What makes China's economy so strong? ›

China's economic development has been fueled in large part by a sprawling industrial sector, which includes manufacturing, construction, mining, and utilities. In 2021, value-added industrial output accounted for 39 percent of China's GDP—more than double that of the United States (18 percent).

How did China get so big? ›

Under the Qing rule, China expanded beyond the Great Wall and started to annex more territories in process. The Qing invaded Korea, managed to conquer Mongolia, and also annexed modern territories of Xinjiang and Tibet as well.

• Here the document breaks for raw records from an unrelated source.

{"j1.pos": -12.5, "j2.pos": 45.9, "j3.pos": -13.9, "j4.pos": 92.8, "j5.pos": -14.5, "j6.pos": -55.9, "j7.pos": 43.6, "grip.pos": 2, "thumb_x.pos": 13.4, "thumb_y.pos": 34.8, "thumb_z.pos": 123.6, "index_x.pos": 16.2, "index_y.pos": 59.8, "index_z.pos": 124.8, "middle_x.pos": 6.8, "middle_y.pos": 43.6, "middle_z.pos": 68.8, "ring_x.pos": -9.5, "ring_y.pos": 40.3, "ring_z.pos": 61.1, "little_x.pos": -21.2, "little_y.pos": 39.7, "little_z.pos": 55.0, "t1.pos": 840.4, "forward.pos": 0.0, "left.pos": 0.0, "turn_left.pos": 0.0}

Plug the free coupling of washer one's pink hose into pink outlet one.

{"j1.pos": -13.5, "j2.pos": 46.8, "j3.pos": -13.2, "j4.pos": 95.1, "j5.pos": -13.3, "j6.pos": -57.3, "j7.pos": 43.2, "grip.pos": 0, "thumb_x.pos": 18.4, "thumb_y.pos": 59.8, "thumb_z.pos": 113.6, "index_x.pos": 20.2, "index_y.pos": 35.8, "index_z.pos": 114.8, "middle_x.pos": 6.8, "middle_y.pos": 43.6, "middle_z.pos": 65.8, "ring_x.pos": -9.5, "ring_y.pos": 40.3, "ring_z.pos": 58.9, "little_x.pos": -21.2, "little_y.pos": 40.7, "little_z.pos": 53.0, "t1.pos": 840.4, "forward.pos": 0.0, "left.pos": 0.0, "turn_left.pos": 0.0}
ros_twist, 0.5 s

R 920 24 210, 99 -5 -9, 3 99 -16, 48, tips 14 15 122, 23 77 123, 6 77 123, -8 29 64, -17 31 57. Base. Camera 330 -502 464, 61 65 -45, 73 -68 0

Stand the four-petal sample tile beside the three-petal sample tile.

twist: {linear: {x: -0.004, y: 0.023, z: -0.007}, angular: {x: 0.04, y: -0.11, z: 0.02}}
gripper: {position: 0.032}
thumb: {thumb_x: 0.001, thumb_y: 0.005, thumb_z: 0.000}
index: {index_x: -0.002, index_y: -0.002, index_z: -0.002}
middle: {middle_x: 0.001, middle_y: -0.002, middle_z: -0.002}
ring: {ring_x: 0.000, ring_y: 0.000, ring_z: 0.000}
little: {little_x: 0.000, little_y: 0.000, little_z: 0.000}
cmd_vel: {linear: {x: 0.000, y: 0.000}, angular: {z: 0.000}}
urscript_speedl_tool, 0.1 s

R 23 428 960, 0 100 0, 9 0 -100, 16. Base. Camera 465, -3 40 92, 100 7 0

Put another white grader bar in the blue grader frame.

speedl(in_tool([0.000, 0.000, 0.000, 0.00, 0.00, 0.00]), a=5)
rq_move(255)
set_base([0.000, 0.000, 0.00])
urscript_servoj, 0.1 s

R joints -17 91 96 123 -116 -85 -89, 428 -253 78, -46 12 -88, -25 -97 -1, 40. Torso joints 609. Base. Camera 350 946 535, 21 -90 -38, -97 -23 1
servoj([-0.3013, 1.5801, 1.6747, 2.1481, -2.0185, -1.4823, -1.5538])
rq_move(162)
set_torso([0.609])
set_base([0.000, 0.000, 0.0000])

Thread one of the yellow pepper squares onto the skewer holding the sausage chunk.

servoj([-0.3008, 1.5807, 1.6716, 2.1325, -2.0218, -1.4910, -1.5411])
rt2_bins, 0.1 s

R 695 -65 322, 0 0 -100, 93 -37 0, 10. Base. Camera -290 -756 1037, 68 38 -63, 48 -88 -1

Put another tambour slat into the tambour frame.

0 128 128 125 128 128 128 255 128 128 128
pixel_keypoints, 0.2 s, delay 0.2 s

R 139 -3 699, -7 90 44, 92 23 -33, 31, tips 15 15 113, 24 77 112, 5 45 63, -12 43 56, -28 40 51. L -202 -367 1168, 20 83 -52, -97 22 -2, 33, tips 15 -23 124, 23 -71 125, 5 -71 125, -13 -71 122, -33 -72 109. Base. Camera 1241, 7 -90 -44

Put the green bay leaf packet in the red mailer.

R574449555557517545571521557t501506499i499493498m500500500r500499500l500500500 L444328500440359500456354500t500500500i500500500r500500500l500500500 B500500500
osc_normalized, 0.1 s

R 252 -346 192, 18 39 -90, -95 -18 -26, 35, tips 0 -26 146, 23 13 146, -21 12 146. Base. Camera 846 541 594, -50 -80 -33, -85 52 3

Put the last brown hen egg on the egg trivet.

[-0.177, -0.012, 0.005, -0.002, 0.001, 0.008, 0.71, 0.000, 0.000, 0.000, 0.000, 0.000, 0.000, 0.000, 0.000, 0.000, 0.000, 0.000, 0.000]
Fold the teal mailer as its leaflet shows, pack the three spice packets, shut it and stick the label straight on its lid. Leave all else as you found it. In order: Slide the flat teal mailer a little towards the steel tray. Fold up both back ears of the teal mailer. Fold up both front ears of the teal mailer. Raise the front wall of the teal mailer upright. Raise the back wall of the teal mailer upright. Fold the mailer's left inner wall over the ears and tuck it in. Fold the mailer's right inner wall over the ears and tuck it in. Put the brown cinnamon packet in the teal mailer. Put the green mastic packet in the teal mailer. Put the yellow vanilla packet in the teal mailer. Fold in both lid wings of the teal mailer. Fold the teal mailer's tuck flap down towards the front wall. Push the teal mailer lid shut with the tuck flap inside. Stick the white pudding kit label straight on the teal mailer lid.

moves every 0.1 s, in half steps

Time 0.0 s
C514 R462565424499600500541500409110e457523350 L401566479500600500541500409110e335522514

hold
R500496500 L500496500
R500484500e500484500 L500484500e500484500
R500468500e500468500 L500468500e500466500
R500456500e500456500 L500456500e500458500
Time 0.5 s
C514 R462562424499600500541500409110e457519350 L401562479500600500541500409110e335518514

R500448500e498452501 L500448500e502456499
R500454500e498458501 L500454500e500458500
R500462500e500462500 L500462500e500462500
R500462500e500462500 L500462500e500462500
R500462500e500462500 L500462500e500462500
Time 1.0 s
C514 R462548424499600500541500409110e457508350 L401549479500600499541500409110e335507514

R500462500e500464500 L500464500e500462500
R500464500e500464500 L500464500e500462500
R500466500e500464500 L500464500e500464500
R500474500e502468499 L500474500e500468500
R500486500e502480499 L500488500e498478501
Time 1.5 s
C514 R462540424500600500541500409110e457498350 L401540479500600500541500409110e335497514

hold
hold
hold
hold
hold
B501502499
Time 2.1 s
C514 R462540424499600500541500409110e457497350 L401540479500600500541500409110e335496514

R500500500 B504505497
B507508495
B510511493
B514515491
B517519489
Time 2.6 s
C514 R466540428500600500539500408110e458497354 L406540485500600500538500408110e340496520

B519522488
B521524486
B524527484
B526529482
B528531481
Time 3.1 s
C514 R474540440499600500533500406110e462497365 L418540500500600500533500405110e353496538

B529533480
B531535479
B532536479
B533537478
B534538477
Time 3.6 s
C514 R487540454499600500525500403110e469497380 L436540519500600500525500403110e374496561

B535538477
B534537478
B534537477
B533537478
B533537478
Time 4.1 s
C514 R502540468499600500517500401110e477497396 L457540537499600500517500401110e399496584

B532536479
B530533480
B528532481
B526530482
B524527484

Why does China have so much debt? ›

Most of this debt came from building infrastructure, much of which is unlikely to generate revenues sufficient to pay off the obligations. With China's trend growth rate notably lower now than it was, it leaves a burden over the long haul.

Top Articles
Latest Posts
Article information

Author: Duane Harber

Last Updated:

Views: 6084

Rating: 4 / 5 (51 voted)

Reviews: 82% of readers found this page helpful

Author information

Name: Duane Harber

Birthday: 1999-10-17

Address: Apt. 404 9899 Magnolia Roads, Port Royceville, ID 78186

Phone: +186911129794335

Job: Human Hospitality Planner

Hobby: Listening to music, Orienteering, Knapping, Dance, Mountain biking, Fishing, Pottery

Introduction: My name is Duane Harber, I am a modern, clever, handsome, fair, agreeable, inexpensive, beautiful person who loves writing and wants to share my knowledge and understanding with you.